Hundreds of workorders. No intelligent surfacing. No operational prioritisation. No structured reminders.

Everything important has to be manually discovered.

That is not a discipline issue.

That is a tooling and operational-visibility issue.

What changes when tooling actually supports the process

The real breakthrough happens when the operational tooling itself begins supporting the desired behaviour.

Because then all three forces start shrinking simultaneously.

Knowing improves because the next relevant action becomes visible directly inside operational context.

Agreeing improves because workflows can align more naturally with real operational behaviour instead of fighting it.

Able to improves because:

  • signals surface automatically
  • planners no longer rely purely on memory
  • operational follow-up becomes manageable under pressure

At that point, following the process stops feeling like: "extra discipline."

And starts becoming: the easiest operational path.

That is usually the moment where process improvements finally become sustainable.

A note on GUSTY

GUSTY Copilot is designed specifically around this operational gap.

Instead of redesigning the ERP itself, Copilot operates alongside it and surfaces the operational signals maintenance teams are currently forced to manually search for.

For example:

  • technician notes requiring action
  • inconsistent statuses
  • overdue follow-ups
  • deferred work
  • missing planning actions
  • workflow inconsistencies

The goal is not to force unrealistic process compliance.

The goal is to remove the structural reasons the process keeps drifting operationally.

Because once the system itself starts supporting the desired behaviour, sustainable process adherence becomes dramatically more realistic.

Talk to us about Copilot

FAQ

Is this mainly a discipline problem?

No.

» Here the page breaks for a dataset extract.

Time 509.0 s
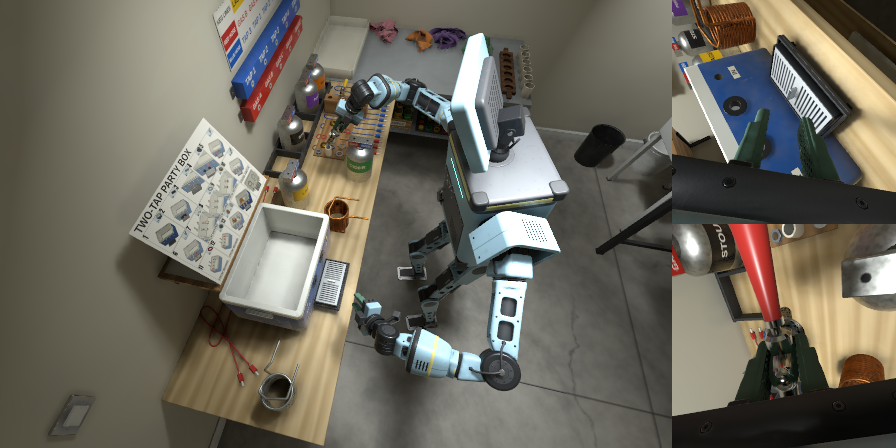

Most maintenance teams already work extremely hard under difficult operational conditions. The issue is usually that operational signals remain hidden, workflows create friction, systems rely too heavily on memory, and process expectations do not fully match operational reality.

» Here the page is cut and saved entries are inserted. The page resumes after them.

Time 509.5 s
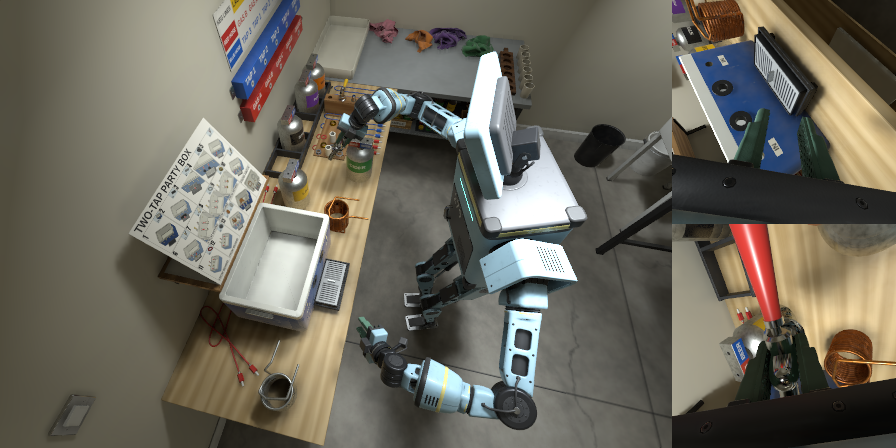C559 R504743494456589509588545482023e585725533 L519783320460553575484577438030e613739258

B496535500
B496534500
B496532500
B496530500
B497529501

Can clearer procedures solve this?

Clearer procedures help with understanding. But they do not solve operational friction, hidden signals, workflow overload, ERP limitations, or unrealistic execution expectations. Those require operational support mechanisms, not just better documentation.

Why do redesigns often fail after six months?

Because operational pressure slowly pushes behaviour back toward whatever the system environment realistically supports. If tooling, visibility, and workflow support remain unchanged, behaviour eventually drifts back even if the redesigned process itself was logically correct.

What is the fastest first improvement?

Usually: surface operational signals automatically instead of relying on planners and supervisors to manually discover everything themselves. Even relatively small improvements in visibility, reminders, workflow surfacing, and follow-up signalling often create immediate behavioural improvement.